Chelsea have already been burned this season by the loan signing of Radamel Falcao, whose dismal campaign at Manchester United last season should have been a warning that a big reputation counts for nothing if a player has suffered one injury too many.

Greg Dyke
Greg Dyke (Getty Images)

But here we go again with Pato, who was offered to United in August only for Louis van Gaal and executive vice-chairman Ed Woodward to say “thanks, but no thanks”.

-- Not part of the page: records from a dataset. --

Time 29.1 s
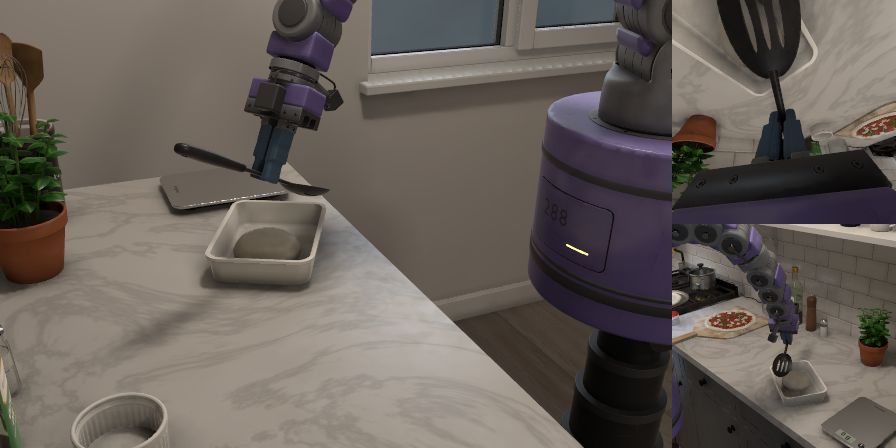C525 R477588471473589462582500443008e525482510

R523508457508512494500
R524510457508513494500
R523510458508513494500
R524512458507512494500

Yet Chelsea really should not have been able to beef up their squad by signing Pato. If Dyke’s assertion last March was to hold true, then Pato would have been left at the departure gate in Sao Paulo as the embodiment of the “bog-standard” player he and the English game are so keen to keep out.

But the new regulations may actually be just as flimsy as the old ones, with Pato able to secure a work permit because of the new points system that has been adopted to sort the wheat from the chaff.

Allied to the criteria previously mentioned, a player’s application also rests on issues such as the status of the selling / loaning club and how well he will be paid by his new club. He gets three qualifying points if he is in the top 25 per cent of the earners at his new club and two points if only in the top 50 per cent. Four points is the magic target and, having left a leading club in Brazil, who played in the Copa Libertadores last year, to sign for a leading club who pay big wages in England, Pato gets to walk through the door.

With Bamford allowed to leave just as Pato arrives, however, those new regulations Dyke was so proud of are not exactly working wonders for the development of young English talent.

Vidic a reminder of Fergie’s poor retirement planning

Nemanja Vidic announced his retirement last week, 18 months after leaving Manchester United, with the 34-year-old defender having grown tired of life on the fringes at Internazionale.

The end of the road for Vidic follows Rio Ferdinand’s retirement last summer and that of Ryan Giggs 12 months earlier.

Nothing offers true perspective like the passage of time and the fact that all three started David Moyes’ first Premier League game in charge of Manchester United, against Swansea City, in August 2013 says everything about the ticking time bomb the Scot inherited from Sir Alex Ferguson, with three Old Trafford icons already well on to their last lap.

Moyes made his own mistakes at United, but the lack of long-term planning by Ferguson hurt his successor and the pain is still being felt by Louis van Gaal.

Asprilla offers cautionary tale of deadline day dangers

It is 20 years ago this week that Faustino Asprilla arrived at Newcastle United, apparently to add the final touch of class to confirm the inevitability of the club’s first league title since 1927.

Nine points clear and coasting to the title, Newcastle instead capitulated, with Asprilla disrupting a winning team and injecting uncertainty. So for all those managers waking up on Tuesday with a risky new signing after transfer deadline day, beware the Asprilla factor.